Si è concluso con due condanne e un’assoluzione il processo per la morte di Bashim Toska, il 59enne operaio edile che il 26 febbraio del 2020 venne travolto da un càssero di circa mille chili mentre lavorava all’interno del cantiere edile dove erano in costruzione delle villette.
Per quella morte erano state rinviate a giudizio sette persone: il titolare della ditta per cui lavorava la vittima, che aveva scelto il rito abbreviato ed era stato condannato a due anni di reclusione. Con lui avevano scelto il rito abbreviato anche il socio amministratore e l’operaio della ditta Edil 2014 che stava realizzando il càssero e che vennero condannati rispettivamente a due anni e quattro mesi e un anno e quattro mesi. Una settima persona era invece stata prosciolta in udienza preliminare.
Il giudizio ordinario era stato scelto dagli altri tre imputati, l’ingegner S.C. coordinatore per la sicurezza in fase di progettazione ed esecuzione dei lavori per conto della società committente Limo-one s.r.l., F.S., capo commessa e coordinatore del cantiere per conto della Fantino Costruzione che aveva in appalto il cantiere e A.K. rappresentante della Edil 2014.
Secondo l’accusa i pannelli che costituivano il càssero erano stati puntellati in modo inadeguato, con asticelle di legno invece che con piombatoi, e a causa del forte vento che quel giorno c’era in valle, caddero proprio mentre passava la vittima che stava lavorando al piano interrato, ma che era salito al piano superiore per prendere dei tondini di ferro.
Per il Pubblico Ministero, ci furono una serie di concause che si verificarono quel giorno e che determinarono la morte dell’operaio ed erano tutte ascrivibili agli imputati, ognuno per quanto di sua competenza, a partire dal modo in cui era stato realizzato il càssero, puntellato con un numero insufficiente di puntelli rispetto alla sua altezza e lunghezza, per di più di materiale inadatto a sostenere quel peso, dato che erano asticelle di legno anziché piombatoi. C’erano però anche responsabilità in materia di sicurezza del cantiere, a partire dalla mancata predisposizione di regole da adottare in caso di vento forte e l’assenza di delimitazioni all’interno di un cantiere complesso dove operavano contemporaneamente ditte diverse.

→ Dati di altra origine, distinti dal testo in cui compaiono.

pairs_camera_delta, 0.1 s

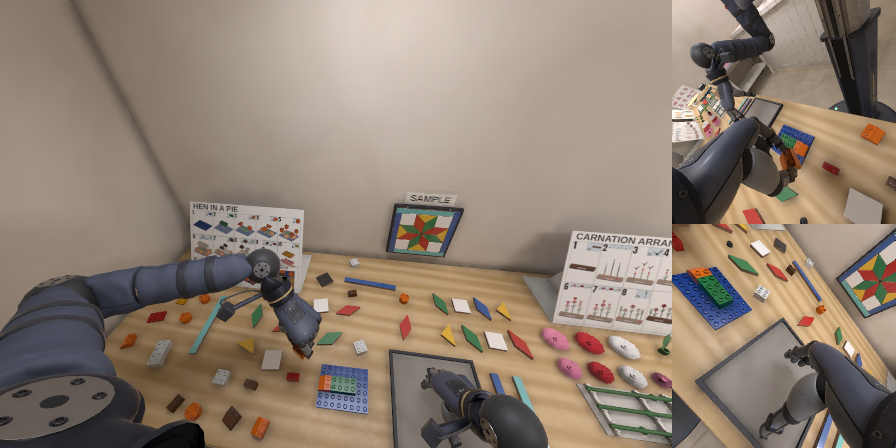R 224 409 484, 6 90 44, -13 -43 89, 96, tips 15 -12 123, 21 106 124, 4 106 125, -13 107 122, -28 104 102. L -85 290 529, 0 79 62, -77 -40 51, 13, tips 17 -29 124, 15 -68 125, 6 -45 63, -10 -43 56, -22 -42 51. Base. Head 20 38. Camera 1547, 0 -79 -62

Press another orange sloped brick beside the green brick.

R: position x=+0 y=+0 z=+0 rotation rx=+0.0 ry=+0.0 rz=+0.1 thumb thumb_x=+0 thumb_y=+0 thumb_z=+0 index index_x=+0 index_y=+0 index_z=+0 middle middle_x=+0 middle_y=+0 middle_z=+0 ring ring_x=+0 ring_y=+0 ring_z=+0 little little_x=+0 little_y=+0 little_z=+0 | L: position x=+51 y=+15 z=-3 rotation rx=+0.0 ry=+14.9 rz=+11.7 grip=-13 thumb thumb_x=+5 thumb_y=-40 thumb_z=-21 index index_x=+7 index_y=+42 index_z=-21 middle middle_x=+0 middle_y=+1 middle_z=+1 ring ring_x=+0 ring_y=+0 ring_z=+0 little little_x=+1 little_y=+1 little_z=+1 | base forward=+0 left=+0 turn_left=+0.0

Una ricostruzione contestata dalle difese che avevano sempre ribadito come l’incidente fosse stato causato da un fatale errore della vittima che si sarebbe spinto in quella zona del cantiere per cercare del materiale che era invece contenuto in un bidone posto vicino alla scala che dal piano interrato conduceva al piano superiore.
Valide però per il giudice le conclusioni dell’accusa in merito alle responsabilità di R.C. che secondo l’accusa solo dopo l’incidente e le prescrizioni dello Spresal avrebbe adeguato il piano di sicurezza relativamente alle condotte da tenere in caso di vento forte e che è stato condannato ad un anno di reclusione, e di A.K. responsabile della ditta che stava costruendo il càssero, condannato ad un anno e sei mesi. Assolto invece F.S., il capo commessa, la cui difesa aveva ribadito la correttezza dell’operato nel definire con gli operai le rispettive zone di lavoro ad inizio lavori, in base a quello che era il documento sulla sicurezza. R.C. e A.K. sono anche stati condannati al risarcimento dei parenti della vittima, moglie, due figli e il genero con i tre nipoti. Il giudice ha disposto il risarcimento da definire in sede civile, con una provvisionale di 50mila euro ciascuno per la moglie e i due figli e di 50mila euro complessivi per il genero e i tre nipoti.